Я знаю дорогу наизусть. Безошибочно нахожу верные тропы. Далеко не везде ведется должный уход, есть очень заросшие места, которые давно никто не посещает. Однако вскоре мы оказываемся там, где территория расчищена идеально. Ничего лишнего.
Проклятье. Шаг за шагом высечен в памяти. Хотя редко здесь бываю. Но забыть невозможно. Нереально. Не выйдет. Да я и не хочу.
Это же часть меня.
Белый склеп выделяется пятном на фоне общей серости. Сводчатый. Резной. Мраморный. Выполнен в готическом стиле. Впечатление, будто земли не касается. Парит, зависает в воздухе. Ажурные колонны. Крест над входом.
Горло перехватывает петля. Чем ближе подхожу, тем труднее дышать. На плечи обрушиваются гранитные плиты. Гнут спину, подгибают колени. Но я иду.
Я привык… так. Плевать на боль. На страх. Не замечать. Всегда идти. При любом раскладе двигаться дальше. Сжимать кулаки. Биться. Вгрызаться. Это моя судьба.
Ожидаю опять услышать тот самый голос. Тонкий. Детский. Едва различимый. Ожидаю шепота. Неясного. Слабо уловимого. Кит, Кит.
Но ничего не происходит. Больше никаких флешбэков. Отлично. Пора разорвать тишину. Растерзать в клочья.
- Здесь похоронена моя мать, - говорю я.
Ира молчит. Просто сильнее ладонь сжимает. Ловит взгляд, старается показаться спокойной и тем самым успокоить меня. Но я вижу: у нее уже слезы стоят в глазах. Никакая она не Льдинка. Горит. Чувствует чужую боль. Принимает утрату как свою собственную.
- Пойдем, - веду ее дальше.
Внутрь. Вглубь. Сквозь яркие витражи проникают скупые солнечные лучи. Помещение практически не освещено. Зажигаю свечи. Прохожу по кругу, поджигая каждую. Ни единого фитиля не упускаю.

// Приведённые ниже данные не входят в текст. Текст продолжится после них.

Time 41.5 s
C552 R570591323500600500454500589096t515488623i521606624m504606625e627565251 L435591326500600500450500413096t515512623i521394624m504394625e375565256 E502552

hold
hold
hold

Тут прибрано. Свежие цветы. Отец следит. Точнее – его дворняжки. Хотя он бывает в этом склепе довольно часто. Если приезжает в город, обязательно посещает. Проводит особый визит.
А я считаю, что надо живых любить. Потом поздно. Потом не вымолить прощение, не искупить грехи. Ничто не зачтется. Никогда.
- Ты слышала что-нибудь про смерть моей матери? – спрашиваю.
Отрицательно мотает головой.
- Отец постарался все скрыть, - усмехаюсь. – Не хотел никакой огласки. Он считал, это проигрышем. Позорным поражением. И да, дьявол раздери, я с ним согласен. Жестокая ошибка. Первая и последняя. Единственная. Такую ничем не исправить.
Усаживаю Льдинку на скамью под стеной. Опускаюсь перед ней на колени. Беру ее ладони, свожу вместе, одна к другой. Своими зажимаю. Крепко.
- Ты должна знать обо мне все.
Даже то, о чем я никогда и никому не рассказывал. Не думал, что расскажу. Не представлял. Потребности не возникало. Душу выворачивать. Зачем? На черта?
- История не получила огласку, - продолжаю. – Никаких статей в газетах. Никаких репортажей по местному телевидению. Об этом даже в криминальной сводке не упоминали. Боялись. Просто болтать не решались. Сплетничать опасались.
Багров всем сумел закрыть рот. Никто и пискнуть не смел.